Resta, ainda, um outro tipo de profissional, conhecido como o ouvinte. Esse doutor-bruxo tem o poder de exorcisar os demônios que se alojam nas cabeças das pessoas enfeitiçadas. Os Nacirema acreditam que os adultos enfeiticem seus próprios filhos; particularmente, teme-se que ao serem ensinados sobre os ritos corporais secretos, as crianças sejam amaldiçoadas. A contra-mágica do doutor-bruxo é inusitada por sua carência de aspectos rituais. O paciente simplesmente conta ao ouvinte todos os seus problemas e temores, principiando pelas dificuldades iniciais que consegue lembrar. A memória demonstrada pelos Nacirema em tais sessões é realmente notável. Não é incomum um paciente deplorar a rejeição que sentiu, ainda quando bebê, ao ser desmamado; outros chegam a reportar traumas originários do próprio nascimento.
Como conclusão, deve-se fazer referências a certas práticas que têm base na estética nativa, mas que decorrem da aversão perversiva ao corpo e suas funções naturais. Existem jejuns rituais para tornar magras as pessoas gordas, assim como banquetes cerimoniais para engordar pessoas magras. Outros ritos são usados para tornar maiores os seios das mulheres, ou então para reduzi-los de tamanho. A insatisfação geral com as proporções dos seios é simbolizada no fato de a forma adorada estar fisicamente além da escala de variação humana. Umas poucas mulheres, dotadas com um desenvolvimento hipermamário, são tão idolatradas que podem garantir seu futuro simplesmente indo de cidade a cidade para exibir seus seios em troca de uma taxa.
Já fizemos referências ao fato de que as funções excretoras são ritualizadas, rotineiras e secretas. As funções naturais de reprodução são, da mesma forma, distorcidas. O intercurso sexual é tabu, enquanto assunto, e programável, enquanto atividade. Sao feitos tremendos esforços para evitar a gravidez, pelo uso de substâncias mágicas diversas ou pela limitação do intercurso sexual a certas fases da lua. A concepção é, na realidade, pouco freqüente. Quando grávidas, as mulheres se vestem de modo a esconder seu estado. O parto tem lugar em segredo, sem amigos ou parentes para ajudar, e a maioria das mulheres prefere não amamentar seus pequenos.

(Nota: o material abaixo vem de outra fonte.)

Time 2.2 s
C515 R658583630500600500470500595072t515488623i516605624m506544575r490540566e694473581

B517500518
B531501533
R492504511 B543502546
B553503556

Nossa análise da vida ritual dos Nacirema certamente demonstrou ser esse povo dominado pela crença na magia. É difícil compreender como tal povo conseguiu sobreviver por tão longo tempo sob a carga que impôs a si mesmo. Mas até costumes tão exóticos quanto os aqui descritos ganham seu real significado quando são encarados sob o ângulo destacado por Malinowski:
"Olhando de longe, de nossos altos postos de segurança na civilização desenvolvida, é fácil perceber toda a crueza e irrelevância da magia. Mas sem seu poder e orientação, o homem primitivo não poderia ter dominado, como o fez, suas dificuldades práticas, nem poderia o homem ter avançado aos estágios mais altos da civilização".
AK Romney e PL De Vore. 1973. You and others: readings in introductory anthropology. Cambridge. p.72-76. Tradução para utilização na UFSC de Selma Erlich. Adaptação e correção ortográfica de Olegario da Costa.